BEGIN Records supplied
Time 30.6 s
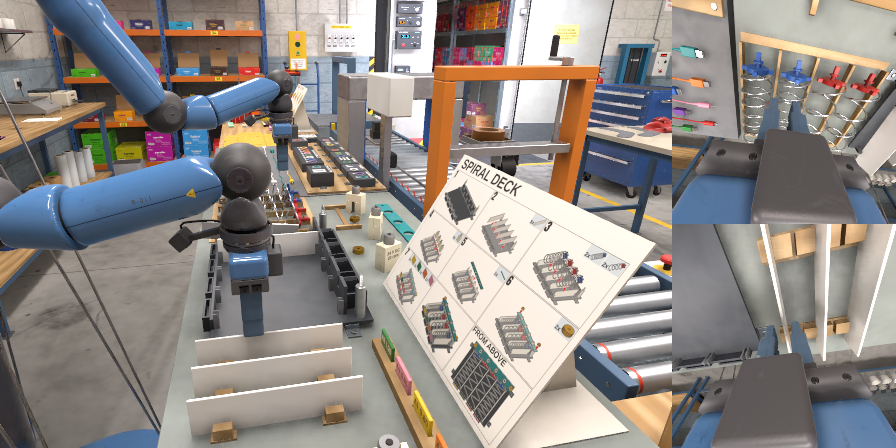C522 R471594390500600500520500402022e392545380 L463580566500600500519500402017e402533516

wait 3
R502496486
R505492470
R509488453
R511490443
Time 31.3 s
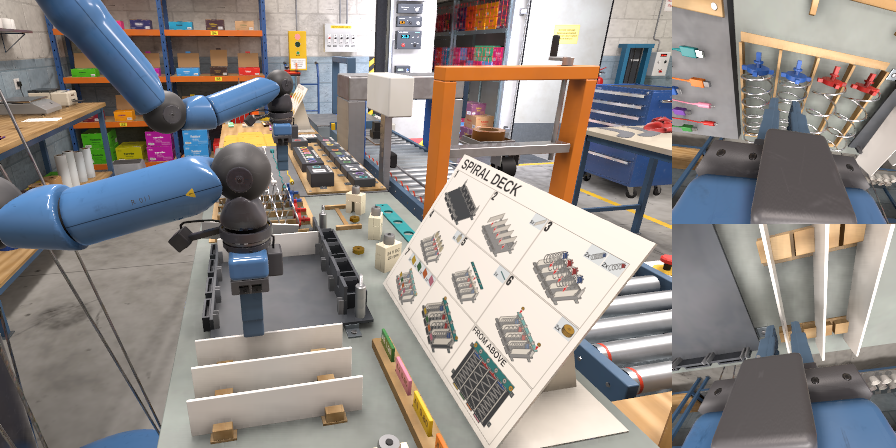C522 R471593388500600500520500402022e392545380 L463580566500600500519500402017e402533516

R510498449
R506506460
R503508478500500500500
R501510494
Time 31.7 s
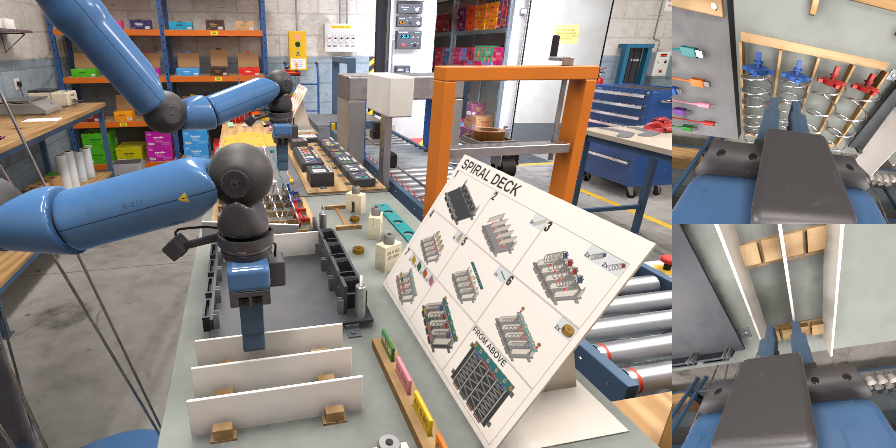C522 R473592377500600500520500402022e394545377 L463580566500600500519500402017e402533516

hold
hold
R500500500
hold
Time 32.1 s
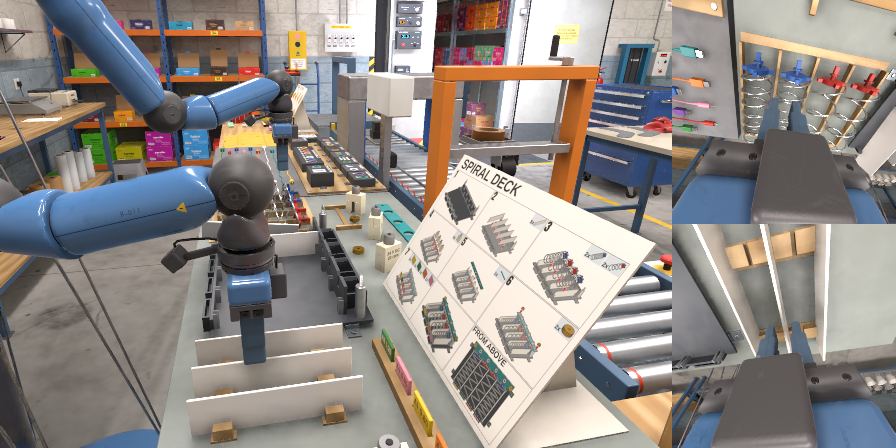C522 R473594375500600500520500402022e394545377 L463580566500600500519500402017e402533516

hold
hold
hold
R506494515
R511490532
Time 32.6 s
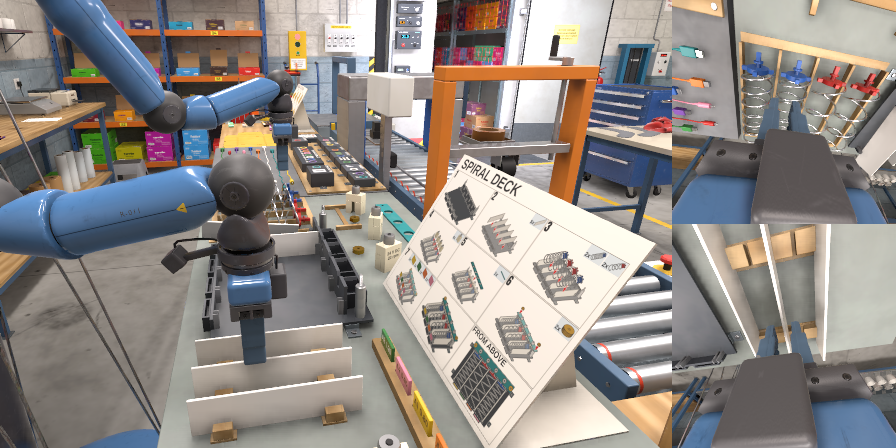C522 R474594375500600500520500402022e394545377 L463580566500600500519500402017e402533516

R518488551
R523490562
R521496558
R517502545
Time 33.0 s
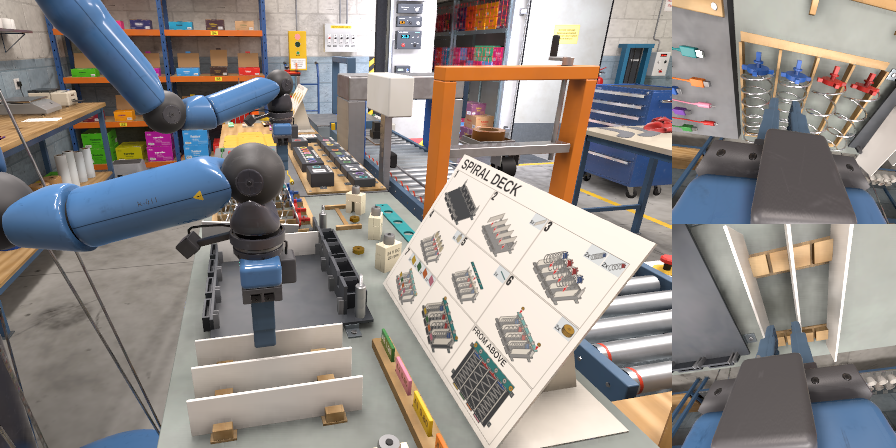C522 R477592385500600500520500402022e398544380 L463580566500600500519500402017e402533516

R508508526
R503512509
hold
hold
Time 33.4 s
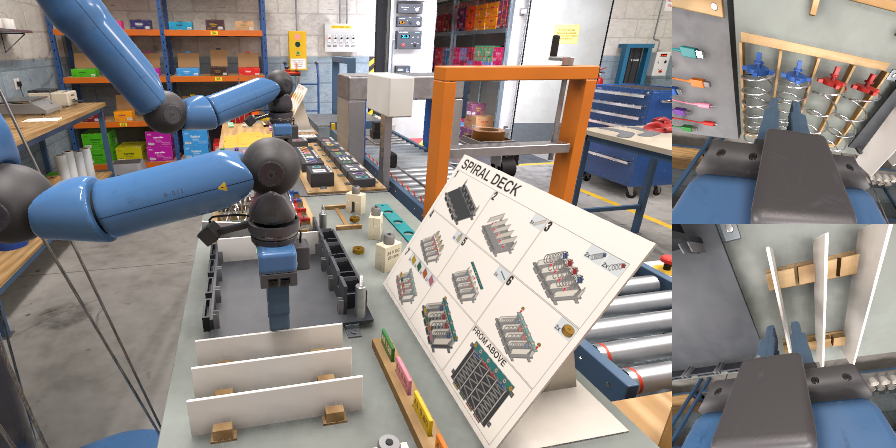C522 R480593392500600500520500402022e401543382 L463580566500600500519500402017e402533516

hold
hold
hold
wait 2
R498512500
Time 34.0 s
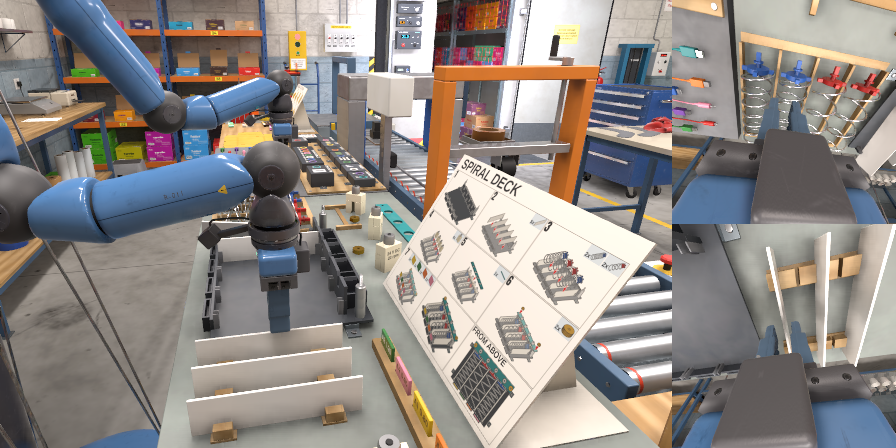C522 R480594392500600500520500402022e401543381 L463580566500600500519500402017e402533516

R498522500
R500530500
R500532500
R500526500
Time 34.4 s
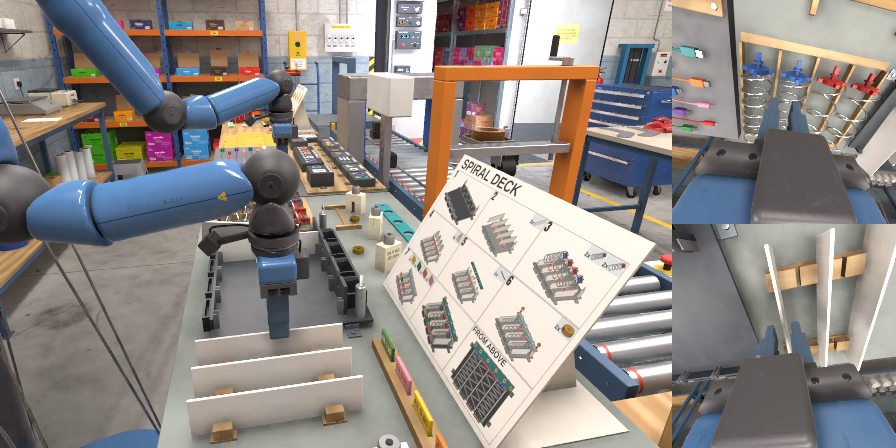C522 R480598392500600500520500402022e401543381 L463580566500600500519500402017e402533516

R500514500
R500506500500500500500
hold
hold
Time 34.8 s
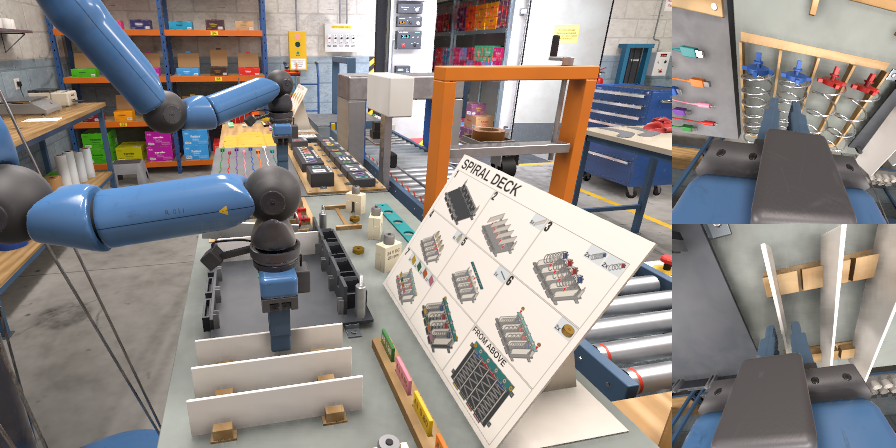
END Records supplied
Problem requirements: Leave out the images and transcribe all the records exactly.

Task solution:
Time 30.6 s
C522 R471594390500600500520500402022e392545380 L463580566500600500519500402017e402533516

wait 3
R502496486
R505492470
R509488453
R511490443
Time 31.3 s
C522 R471593388500600500520500402022e392545380 L463580566500600500519500402017e402533516

R510498449
R506506460
R503508478500500500500
R501510494
Time 31.7 s
C522 R473592377500600500520500402022e394545377 L463580566500600500519500402017e402533516

hold
hold
R500500500
hold
Time 32.1 s
C522 R473594375500600500520500402022e394545377 L463580566500600500519500402017e402533516

hold
hold
hold
R506494515
R511490532
Time 32.6 s
C522 R474594375500600500520500402022e394545377 L463580566500600500519500402017e402533516

R518488551
R523490562
R521496558
R517502545
Time 33.0 s
C522 R477592385500600500520500402022e398544380 L463580566500600500519500402017e402533516

R508508526
R503512509
hold
hold
Time 33.4 s
C522 R480593392500600500520500402022e401543382 L463580566500600500519500402017e402533516

hold
hold
hold
wait 2
R498512500
Time 34.0 s
C522 R480594392500600500520500402022e401543381 L463580566500600500519500402017e402533516

R498522500
R500530500
R500532500
R500526500
Time 34.4 s
C522 R480598392500600500520500402022e401543381 L463580566500600500519500402017e402533516

R500514500
R500506500500500500500
hold
hold
Time 34.8 s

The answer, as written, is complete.